The Mortgage Meltdown And The Liberal Left
Thomas J. DiLorenzo professor of economics at Loyola College in Maryland describes in some detail the effects of those policies on the financial markets and the contributing factors of the current economic climate. DiLorenzo claims that “community groups” like ACORN use the threat of issuing a ‘protest’ to enforcement agencies because the law is set up so that any bank merger, branch expansion, or new branch creation can be postponed or prohibited if a CRA “protest” is issued by a “community group.” This can cost banks great sums of money, and the community groups understand this perfectly well. It is their leverage. They use this leverage to get the banks to give them millions of dollars as well as promising to make a certain amount of bad loans in their communities.

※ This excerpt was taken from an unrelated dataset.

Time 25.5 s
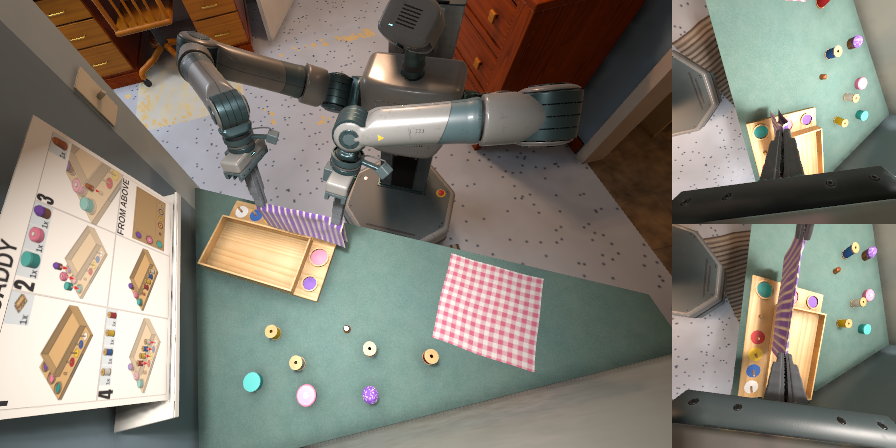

The effect of these policies forced banks to increase fee’s on higher risk or “subprime” loans. The same community groups who extorted money from banks then claimed that the higher fee’s are “predatory”, resulting in price controls legislated by lawmakers and regulated by Government agencies.

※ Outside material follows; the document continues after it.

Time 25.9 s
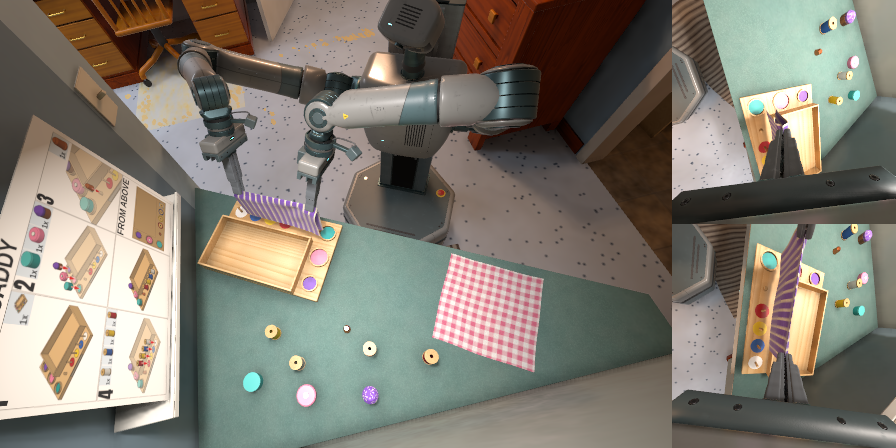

Stan Liebowitz Professor of Economics in the Business School at the University of Texas reports in the New York Post that in the early 1980’s left wing activist groups such as ACORN claimed that redlining practices by lending institutions unfairly discriminated against minority borrowers. Data verifies that minority borrowers as a whole are in fact in many cases poorer, and therefore not qualified for mortgage loans. Ignoring the facts, political pressure from these so called ‘community groups’ resulted in amendments to the Home Mortgage Disclosure Act requiring lending institutions to collect racial data on borrowers. That data was so badly flawed that according to Liebowitz it included “thousands of egregious typos, such as loans with negative interest rates. Our study found no evidence of discrimination”.
There can be no doubt that greedy lenders, greedy title companies, greedy appraisers, unscrupulous mortgage brokers and irrational borrowers were willing participants in the second greatest economic collapse in American history.
But the fact remains that the slippery slope of left wing ideology at work for 30 years made it possible. This is a perfect example of the stark differences of the ideological struggle between left and right philosophy. The fiscally conservative right, advocates free market policies. The left promotes the socialist agenda of ‘government knows best’ politics. Government should do what it was intended to do, for example, secure our borders, enforce constitutional law and limit intrusion in business and personal affairs. Government should not implement huge regulatory agencies, dictate health-care, meddle in the affairs of states, business or the individual.